First manager fired: Dave Trembley, BAL
Best pennant race: AL East if you like good teams, AL Central if you prefer trainwrecks
Worst pennant race: NL Central
Worst teams in each league: Texas, Pittsburgh
Most likely to go .500 in each league: Oakland, Milwaukee
Teams most likely to disappoint (mainstream consensus*): Minnesota, Florida
Teams most likely to surprise (mainstream consensus): Detroit, Atlanta
Best free agent value (among big names): Bobby Abreu, LAA
Worst free agent value (among big names): Raul Ibanez, PHI
Will the Neanderthal League finally win the All-Star game?: flip a coin
Will Neanderthal League partisans extol the moral purity of pitchers hitting?: Not THAT much--only on every last day of interleague play
Will Jake Peavy be traded?: No
Most obnoxious stories of the year: anything involving ARod or steroids will lap the field as usual; complaints about slow starts by WBC participants will also be in contention
Over/under on in-season blog posts: 20--I've managed to build up a decent backlog of posts that aren’t time sensitive, so most weeks should see something posted in this space

(*) I used the predictions from three preview magazines (Lindy’s, Athlon Sports, and The Sporting News) to define maninstream consensus. Those publications all pick Minnesota to win the AL Central; pick Florida second (wildcard), third, and fourth respectively; pick Detroit third, fifth, and fifth respectively; and pick Atlanta fourth, fourth, and third respectively.

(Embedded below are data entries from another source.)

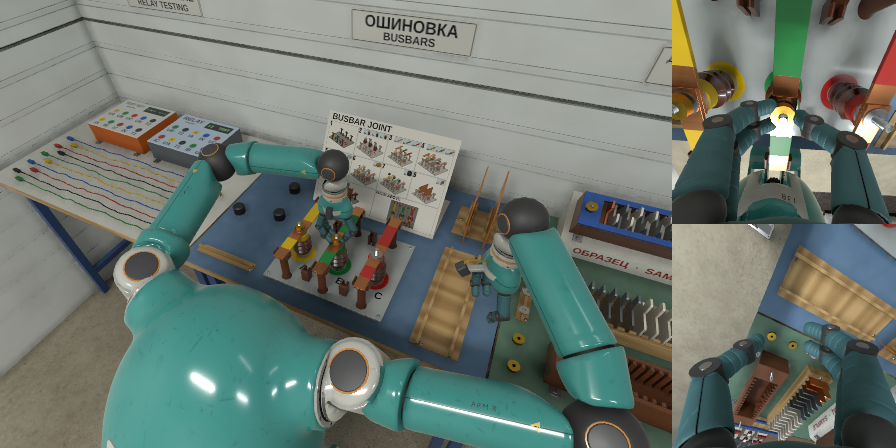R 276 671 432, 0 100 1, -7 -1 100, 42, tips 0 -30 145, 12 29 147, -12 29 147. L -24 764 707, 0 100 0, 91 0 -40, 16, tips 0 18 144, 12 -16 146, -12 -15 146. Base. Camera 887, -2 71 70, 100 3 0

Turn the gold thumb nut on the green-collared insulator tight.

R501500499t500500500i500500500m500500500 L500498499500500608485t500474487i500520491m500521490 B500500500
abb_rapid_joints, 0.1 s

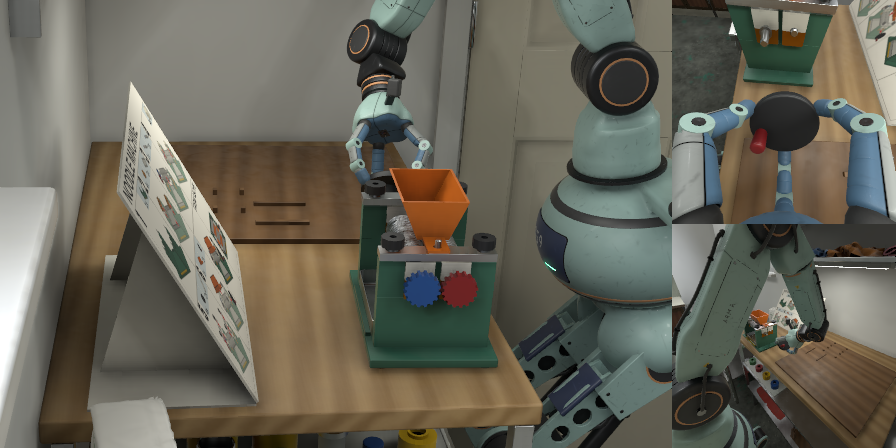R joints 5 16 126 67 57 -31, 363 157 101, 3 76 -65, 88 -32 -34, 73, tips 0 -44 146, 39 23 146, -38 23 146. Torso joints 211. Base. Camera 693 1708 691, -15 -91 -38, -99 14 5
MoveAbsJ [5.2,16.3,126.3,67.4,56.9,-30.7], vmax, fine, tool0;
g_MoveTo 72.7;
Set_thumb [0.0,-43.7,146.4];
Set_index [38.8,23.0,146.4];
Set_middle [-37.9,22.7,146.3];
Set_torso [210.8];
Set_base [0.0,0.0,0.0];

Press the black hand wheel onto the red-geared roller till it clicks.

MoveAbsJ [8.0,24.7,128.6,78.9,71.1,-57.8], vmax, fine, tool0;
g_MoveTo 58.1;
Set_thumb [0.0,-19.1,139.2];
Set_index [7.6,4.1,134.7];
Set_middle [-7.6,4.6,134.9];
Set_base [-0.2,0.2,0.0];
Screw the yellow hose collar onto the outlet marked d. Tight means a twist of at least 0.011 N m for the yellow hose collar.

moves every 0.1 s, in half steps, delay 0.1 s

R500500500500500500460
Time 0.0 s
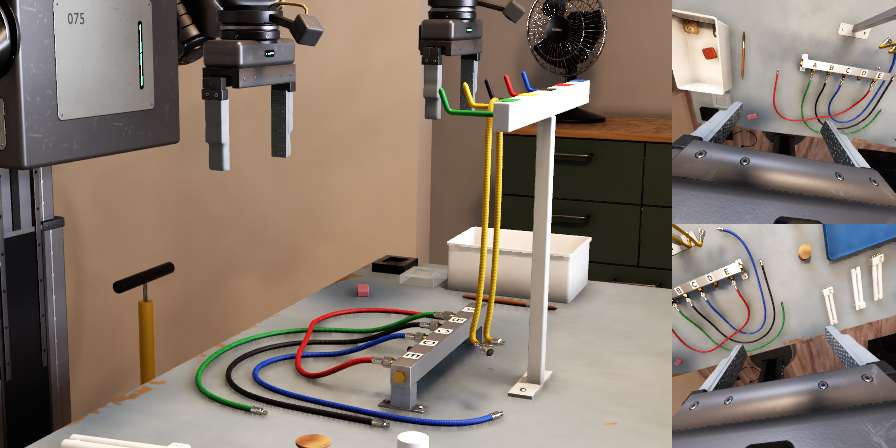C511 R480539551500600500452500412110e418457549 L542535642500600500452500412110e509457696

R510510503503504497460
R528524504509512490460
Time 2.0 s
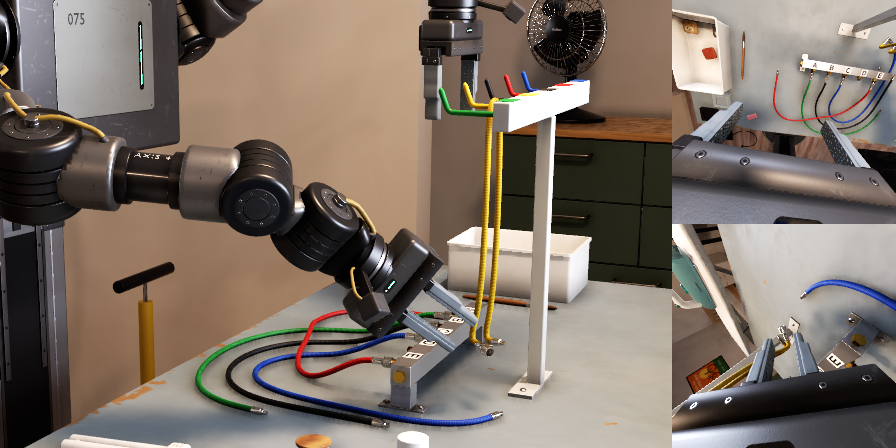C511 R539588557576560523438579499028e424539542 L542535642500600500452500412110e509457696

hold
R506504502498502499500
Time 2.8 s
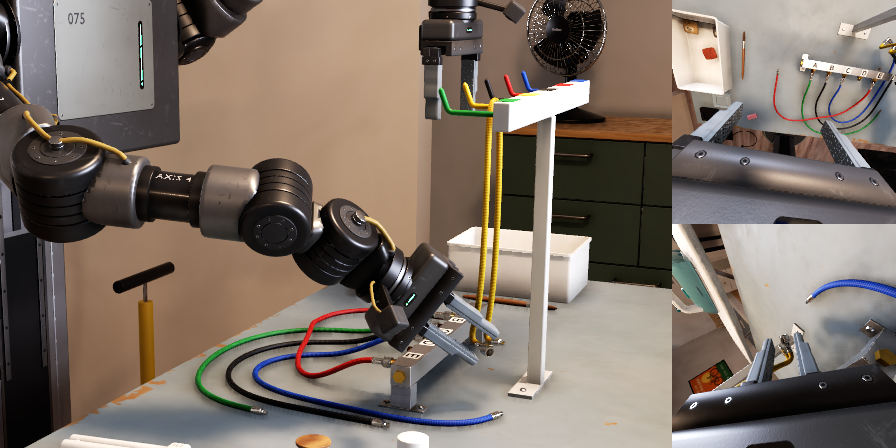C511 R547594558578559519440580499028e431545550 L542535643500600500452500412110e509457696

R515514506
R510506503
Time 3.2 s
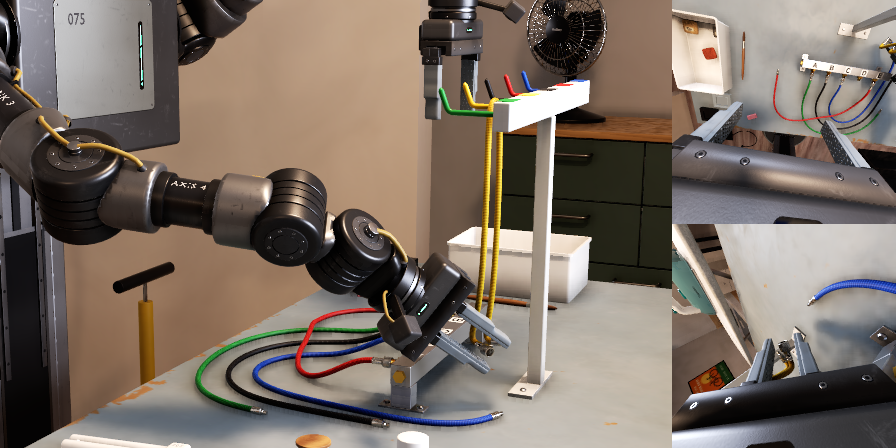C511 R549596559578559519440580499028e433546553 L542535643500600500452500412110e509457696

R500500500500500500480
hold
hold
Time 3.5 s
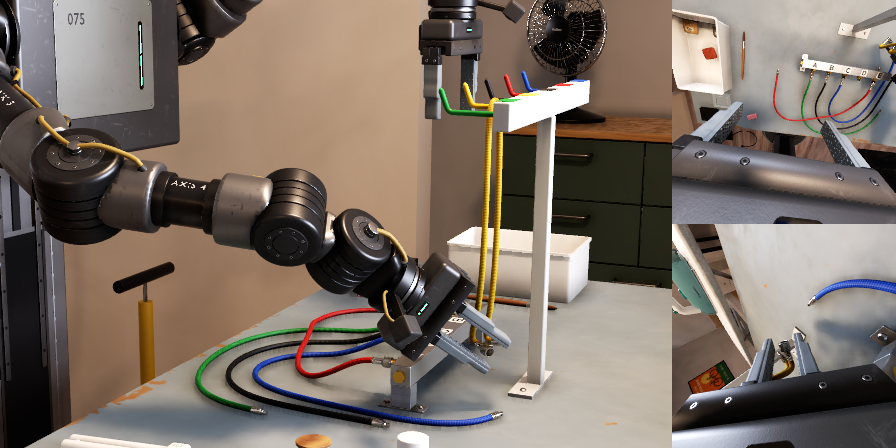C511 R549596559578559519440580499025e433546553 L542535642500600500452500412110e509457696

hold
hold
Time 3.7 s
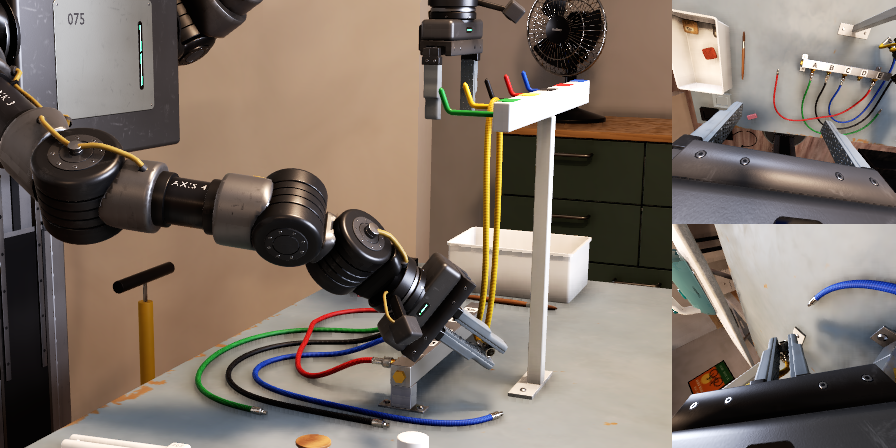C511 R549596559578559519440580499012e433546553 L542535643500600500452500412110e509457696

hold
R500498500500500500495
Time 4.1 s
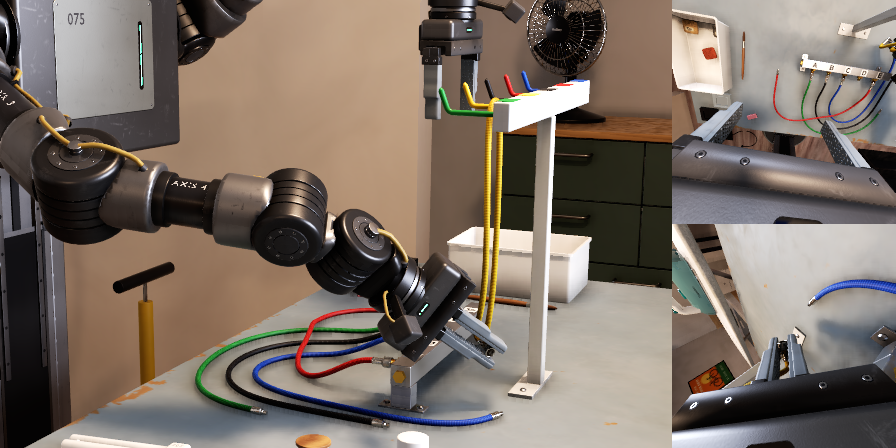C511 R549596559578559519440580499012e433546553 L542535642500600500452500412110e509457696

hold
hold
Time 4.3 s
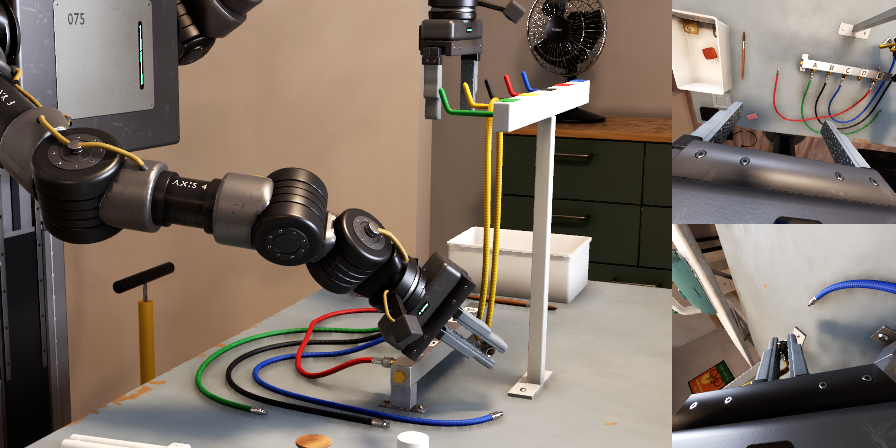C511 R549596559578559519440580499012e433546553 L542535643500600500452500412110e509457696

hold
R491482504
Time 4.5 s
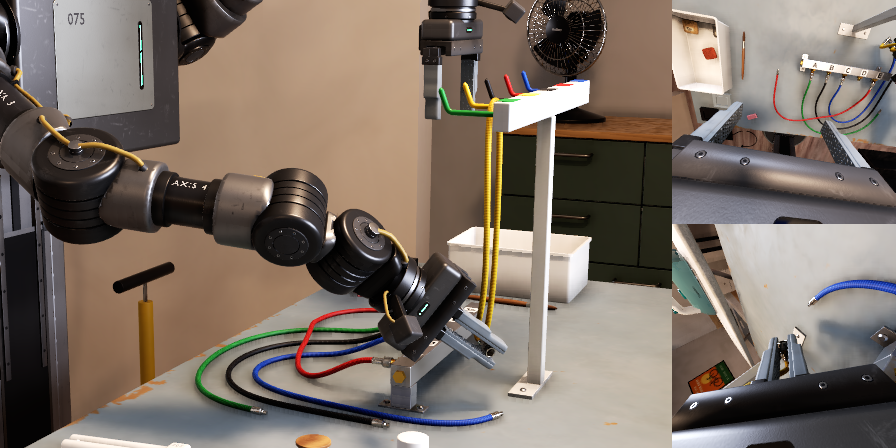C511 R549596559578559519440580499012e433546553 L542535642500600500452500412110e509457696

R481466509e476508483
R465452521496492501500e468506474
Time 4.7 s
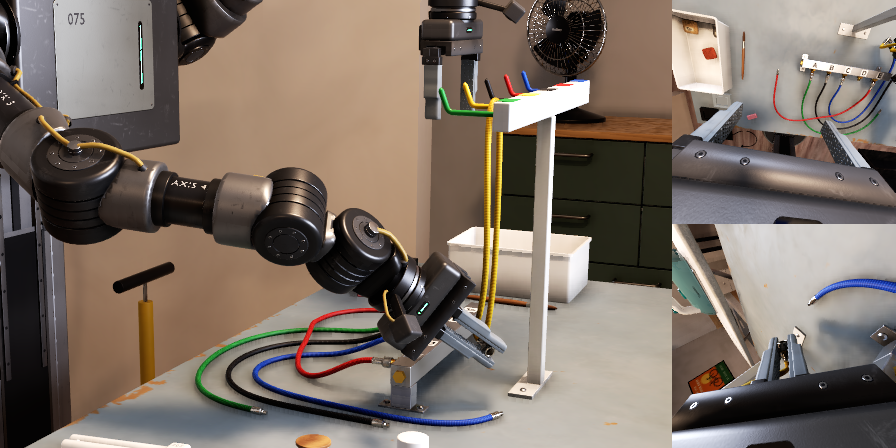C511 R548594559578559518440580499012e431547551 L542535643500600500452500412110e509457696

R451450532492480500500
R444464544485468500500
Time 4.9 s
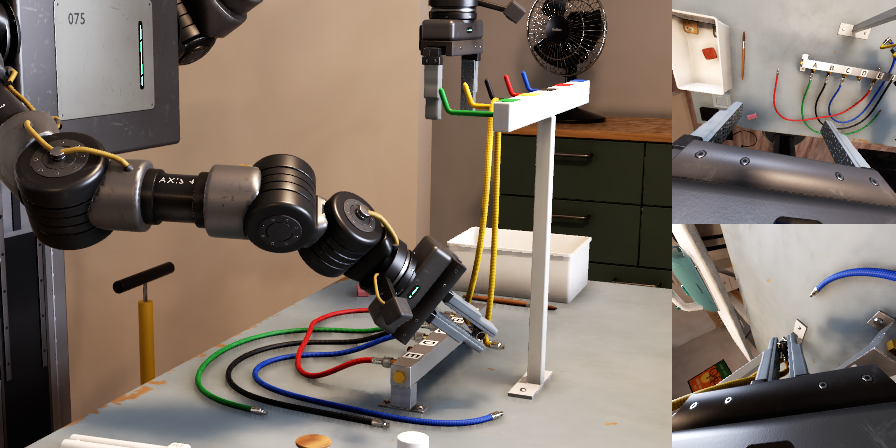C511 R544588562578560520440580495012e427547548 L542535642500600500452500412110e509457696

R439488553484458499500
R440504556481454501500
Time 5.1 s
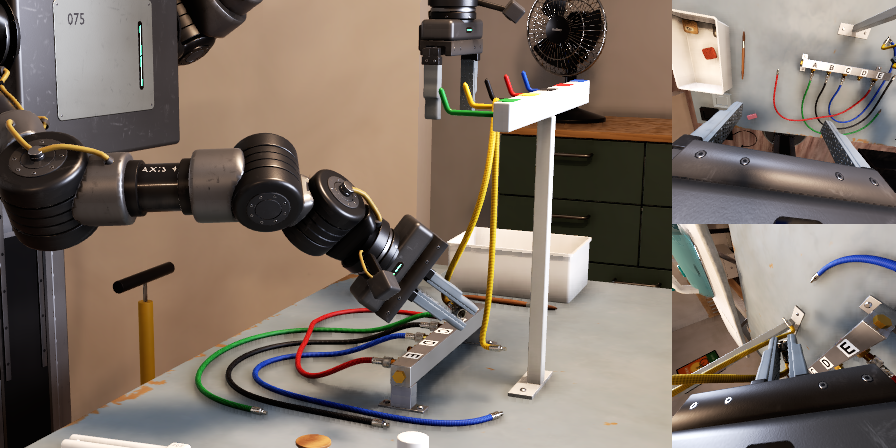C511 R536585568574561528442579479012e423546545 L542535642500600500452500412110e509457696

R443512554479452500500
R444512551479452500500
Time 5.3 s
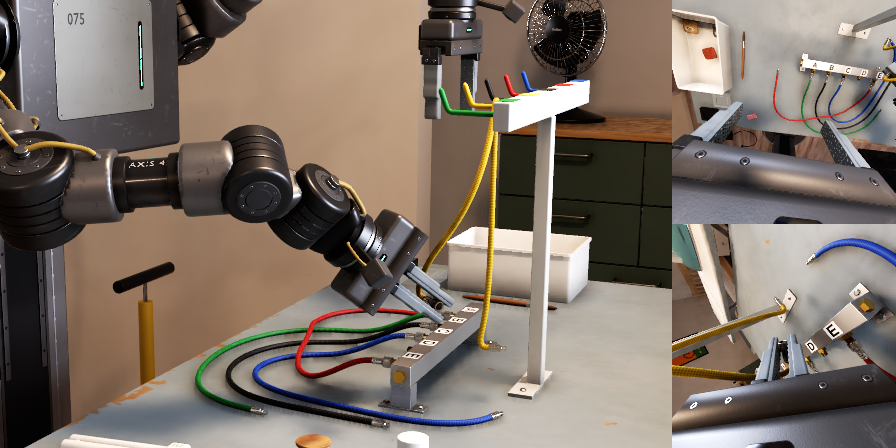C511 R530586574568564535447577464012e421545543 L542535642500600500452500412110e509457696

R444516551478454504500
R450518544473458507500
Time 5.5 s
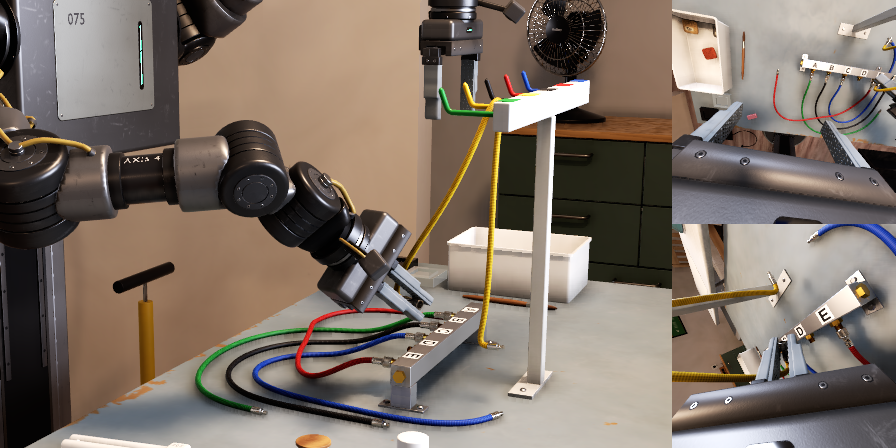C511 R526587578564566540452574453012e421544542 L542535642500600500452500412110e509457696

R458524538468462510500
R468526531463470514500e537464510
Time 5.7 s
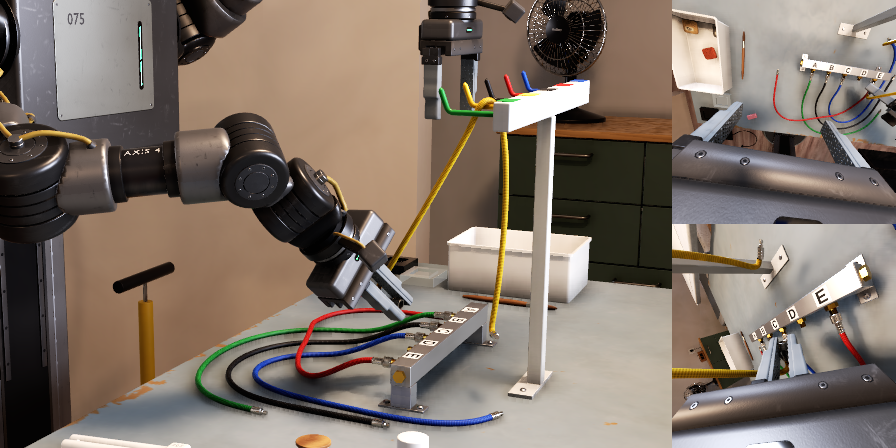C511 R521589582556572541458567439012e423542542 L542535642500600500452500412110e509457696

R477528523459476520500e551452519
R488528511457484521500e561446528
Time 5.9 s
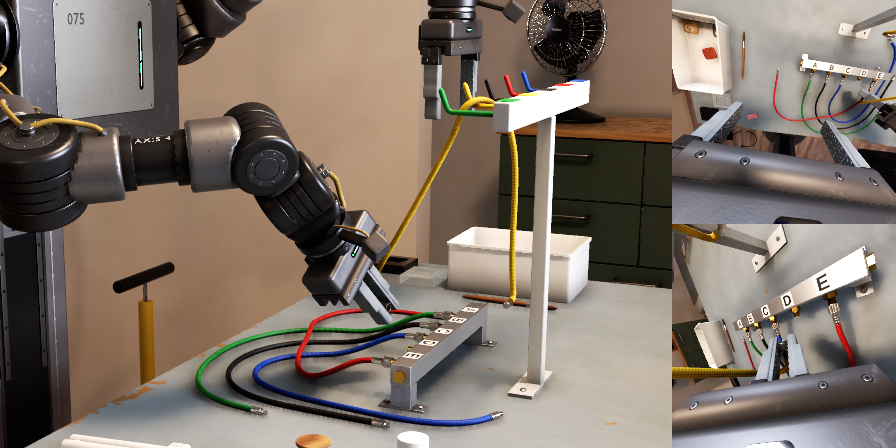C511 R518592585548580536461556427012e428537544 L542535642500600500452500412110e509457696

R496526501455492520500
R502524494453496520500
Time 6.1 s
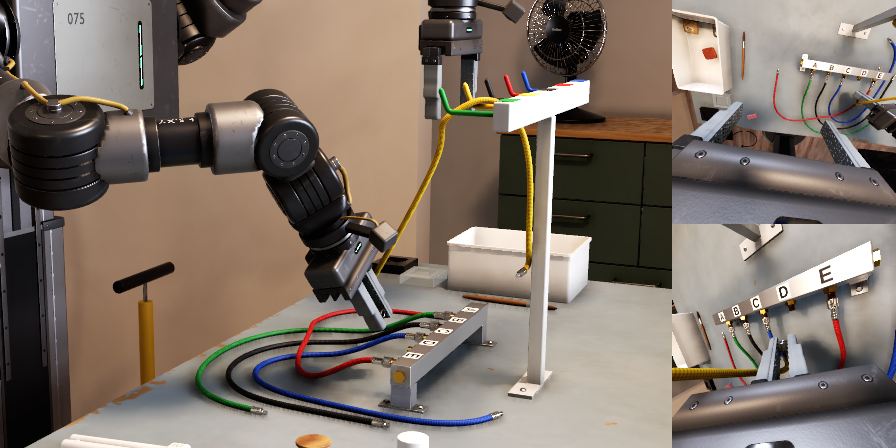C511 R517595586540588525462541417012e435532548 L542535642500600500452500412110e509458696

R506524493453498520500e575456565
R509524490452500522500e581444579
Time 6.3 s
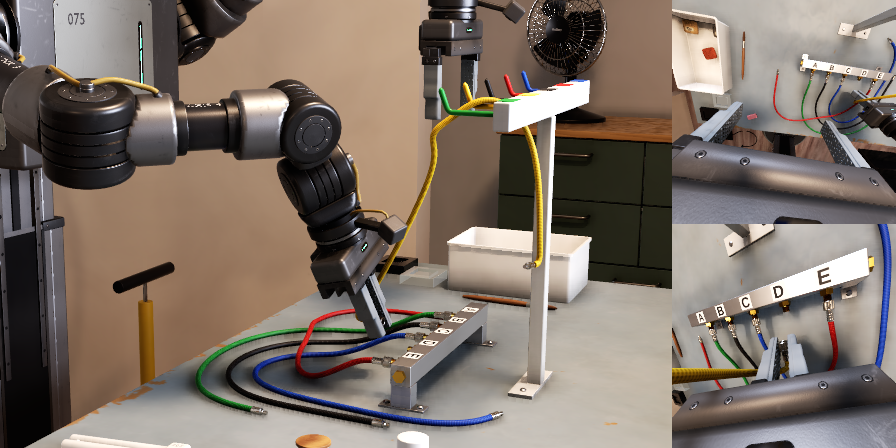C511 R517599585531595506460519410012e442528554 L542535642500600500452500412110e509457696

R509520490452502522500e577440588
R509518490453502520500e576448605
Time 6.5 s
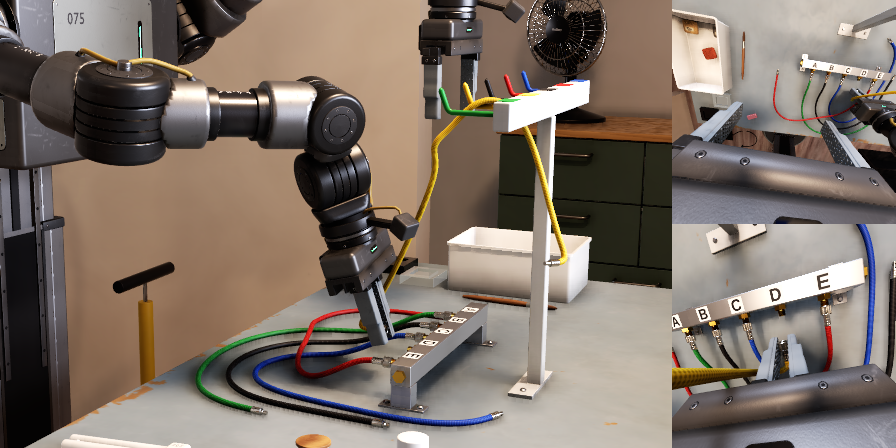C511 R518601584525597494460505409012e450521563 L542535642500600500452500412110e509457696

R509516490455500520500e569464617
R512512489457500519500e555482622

  1. These are legitimate picks and really great analysis. I pretty much agree with all your picks, except I have the White Sox winning the AL Central. I’m looking forward to this year’s season, should be another good one. I made a top ten list of my projections for the regular season results: I think my picks are solid, if you don’t agree you can actually change the order by voting.

  2. Guess these were a little bit off. Texas is probably the #1 offensive team in the AL and the Rays have failed to disappoint... most of your subjective analysis was pretty dead on though

  3. The worst prediction (to date) by far was "Most obnoxious stories of the year". I failed to include "Should Joba start or relieve?" which seems to be discussed on MLB Network after every Yankee game, whether they win or lose, whether the starter pitches well or gets lit up, etc.